マルチフェロイック物質

らせん磁性

らせん磁性を持つ六方晶フェライトは、磁場下でその磁気秩序が変化するとともに、電気磁気効果を発現します。この電気・磁気効果の発現メカニズムを解明するうえで、らせん磁気秩序とそのドメイン構造、磁場下でのらせん磁気秩序とそのドメイン構造のダイナミクスを調べることは重要です。当研究室では、六方晶フェライト系物質での磁場印加に誘起されるスピン高次構造(Fan構造など)の実空間観察を行うとともに、らせん磁気秩序やスピン高次構造およびそのドメイン構造のダイナミクスのその場観察を行うことにより、六方晶フェライト系物質および関連物質系の電気磁気効果の発現メカニズムを明らかにし、室温で電気磁気効果を示す新規ならせん磁性体を探索しています。

らせん

小角電子線散乱

小角散乱法は、従来、小角X線散乱法や小角中性子散乱法により金属の析出現象やポリマーなどの巨視的なドメイン構造の観察に適用されてきました。
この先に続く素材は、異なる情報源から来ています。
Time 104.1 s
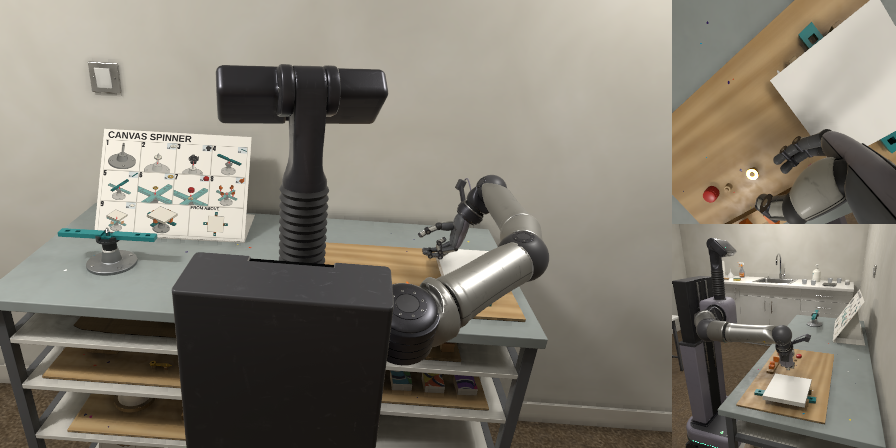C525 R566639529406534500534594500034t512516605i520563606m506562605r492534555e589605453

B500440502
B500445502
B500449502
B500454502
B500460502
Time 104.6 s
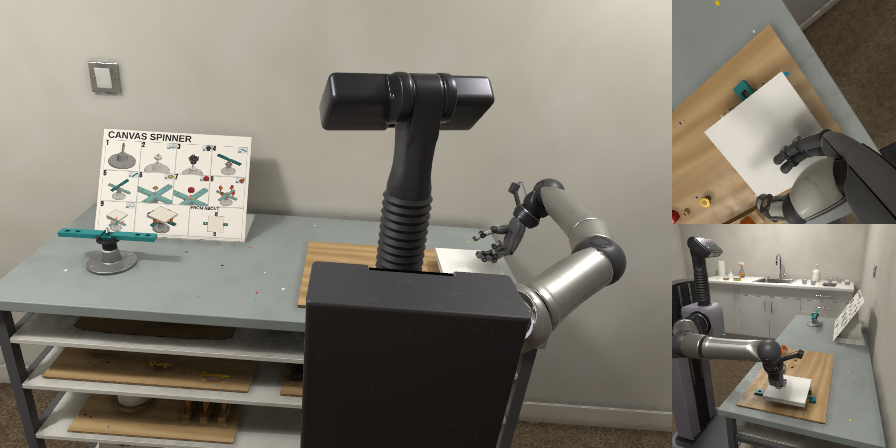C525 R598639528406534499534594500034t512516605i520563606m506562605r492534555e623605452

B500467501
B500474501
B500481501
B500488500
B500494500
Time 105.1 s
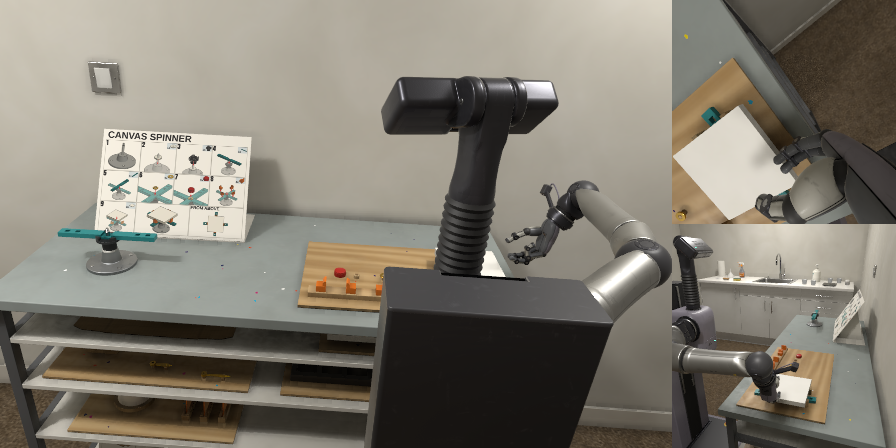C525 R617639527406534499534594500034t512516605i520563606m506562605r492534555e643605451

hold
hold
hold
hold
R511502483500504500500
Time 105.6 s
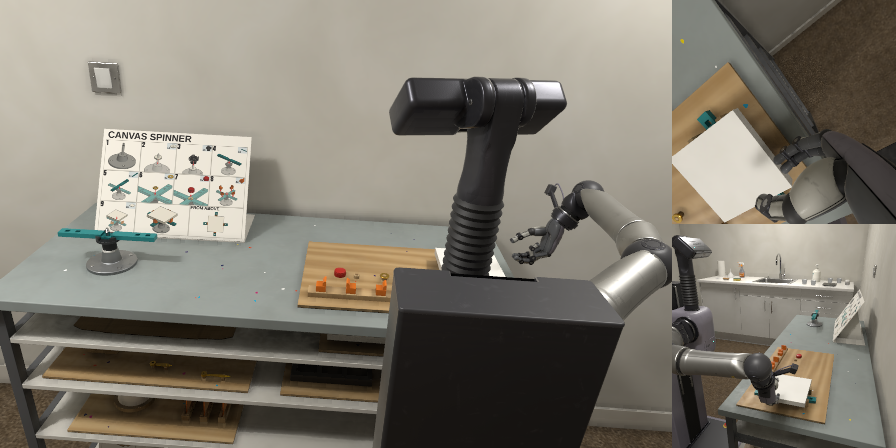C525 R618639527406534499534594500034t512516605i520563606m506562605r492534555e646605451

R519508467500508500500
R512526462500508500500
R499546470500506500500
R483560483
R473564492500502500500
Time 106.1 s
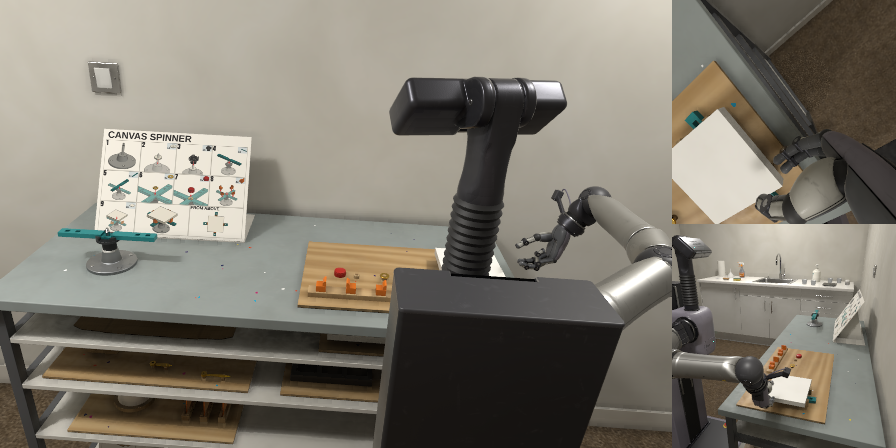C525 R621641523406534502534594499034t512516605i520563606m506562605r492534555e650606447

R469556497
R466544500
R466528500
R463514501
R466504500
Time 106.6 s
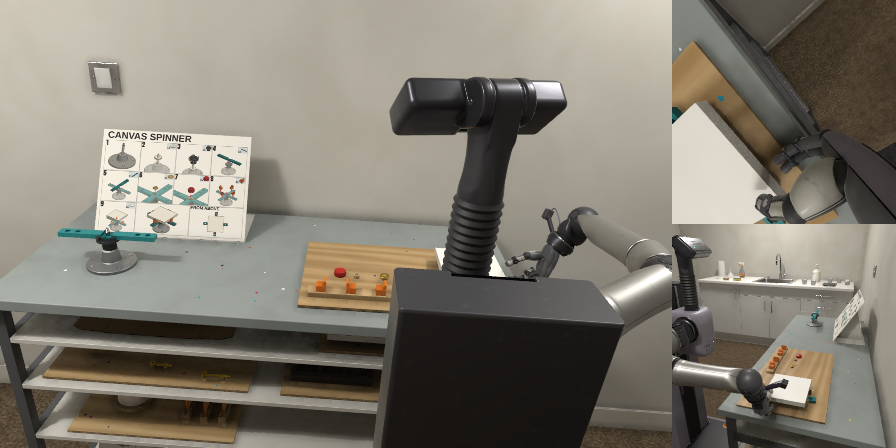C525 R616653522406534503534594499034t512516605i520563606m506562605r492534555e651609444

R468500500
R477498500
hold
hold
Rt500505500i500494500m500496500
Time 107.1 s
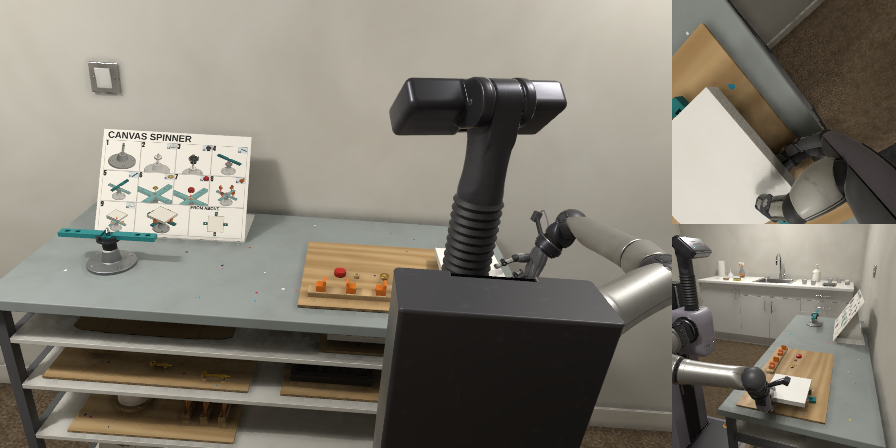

一方、電子線を用いた小角散乱法は、1960年以来幾つかの研究事例はあるものの、その角度分解能は10-4[rad]程度であり、磁性体やポリマーへの応用例のみであった。最近当研究室では、透過型電子顕微鏡を用いて、対物レンズ、中間レンズ、および投影レンズ系のレンズ電流値を制御することで、LaB6型透過型電子顕微鏡を用いて、0.1 mから1000 mにわたってカメラ長を制御できるシステムを実現し、電子線散乱角の角度分解能を10-6[rad]程度まで向上させることに成功しました。